Londoner Wolkenkratzer "The Shard": Teurer Blick aus dem 72. Stock

London bietet Besuchern eine neue Möglichkeit, die Stadt aus der Vogelperspektive zu betrachten — vom höchsten Haus Westeuropas.

London. London von oben: Ob auf dem Riesenrad „London Eye“, auf dem ArcelorMittal Tower im Olympiapark oder in der neuen Seilbahn von Greenwich über die Themse — die britische Metropole bietet ihren Besuchern gern die Vogelperspektive. Jetzt kommt eine weitere Aussichtsplattform dazu. Sie ist mit 244 Metern Höhe besonders spektakulär: Das nagelneue Hochhaus „The Shard“ neben dem Bahnhof London Bridge lädt Besucher zum luftigen Sightseeing ein. Am Freitag eröffnet die Plattform. Die Karten für sündhaft teure 25 Pfund (umgerechnet etwa 29 Euro) — deutlich mehr als etwa für das Empire State Building in New York — sind für die ersten drei Öffnungstage bereits vergriffen. (Update: inzwischen kosten die Tickets 29 Pfund. Über visitbritainshop.com kann ein Ticket für 30,50€ vorab online gebucht werden).

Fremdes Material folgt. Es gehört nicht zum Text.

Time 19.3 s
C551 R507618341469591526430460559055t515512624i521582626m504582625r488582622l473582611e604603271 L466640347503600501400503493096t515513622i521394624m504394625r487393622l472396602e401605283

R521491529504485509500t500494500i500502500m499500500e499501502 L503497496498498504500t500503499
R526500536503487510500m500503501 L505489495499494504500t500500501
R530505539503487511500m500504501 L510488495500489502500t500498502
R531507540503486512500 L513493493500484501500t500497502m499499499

Auch wenn der Ausblick wohl nicht mit dem auf Manhattan mithalten kann, ist „The Shard“ (Die Scherbe) als Gebäude spektakulär: Mit 310 Metern ist der Turm aus Glas und Stahl am Südufer der Themse das größte Hochhaus in Westeuropa — nur der Moskauer Mercury Tower ist noch ein paar Meter höher. Oft ragt die Spitze des Hochhauses von Stararchitekt Renzo Piano in die Wolken. Innenarchitekt Kevin Murphy versichert: „Nur an sehr wenigen Tagen“ sei die Lage so, dass man von der Aussichtsplattform lediglich eine berühmte Londoner Sehenswürdigkeit sehen kann: den Nebel.

Für Touristen ist der Blick von „The Shard“ eine weitere teure Attraktion in der Themse-Metropole — nach Madame Tussauds Wachsfigurenkabinett für deftige 30 Pfund oder der Historien-Geisterbahn London Dungeon für 24,60 Pfund. Unter den Einheimischen ist der „Stachel“ in den Himmel über der Themse ein ständiges Gesprächsthema. Denn an dem Hochhaus wird auch ein Dilemma deutlich: London ist eine Stadt der Superlative, weltoffen und modern, vibrierend und lebenslustig. Aber sie ist auch gezeichnet von den Spuren der Wirtschaftskrise.

Hinter den 11 000 Glasscheiben der vertikalen Stadt, wie der mit Geld aus dem Emirat Katar geschaffene Mikrokosmos „The Shard“ auch von seinen Erbauern genannt wird, wird die Problematik sichtbar. Das Gebäude wird ein Luxushotel der Fünf-Sterne-Kategorie enthalten. Die wenigen Edel-Wohnungen wechseln für zweistellige Millionenbeträge in Pfund den Besitzer. In der 32. Etage zieht der deutsche Starkoch Rainer Becker mit seinem Edel-Grill „Oblix“ ein.

Die Hälfte der Büroflächen auf den mehr als 90 nigelnagelneuen Etagen — und das ist die andere Seite der Medaille — ist aber noch immer nicht vermietet. Erst bis Ende 2014 solle das gelungen sein, geben die Bauträger zu. „The Shard“ bekommt die Flaute im Londoner Bankenviertel zu spüren, in dem in den vergangenen sechs Jahren 100 000 Arbeitsplätze abgebaut wurden.

Um den großen Londoner Konkurrenten des „Shard“ ist es schon ruhig geworden: Der Bau von „The Pinnacle“, ein fast genauso hoch geplanter Büroturm in der Bankenmeile, liegt seit einem Jahr auf Eis — und beschäftigt seitdem mehr die Richter als die Bauarbeiter.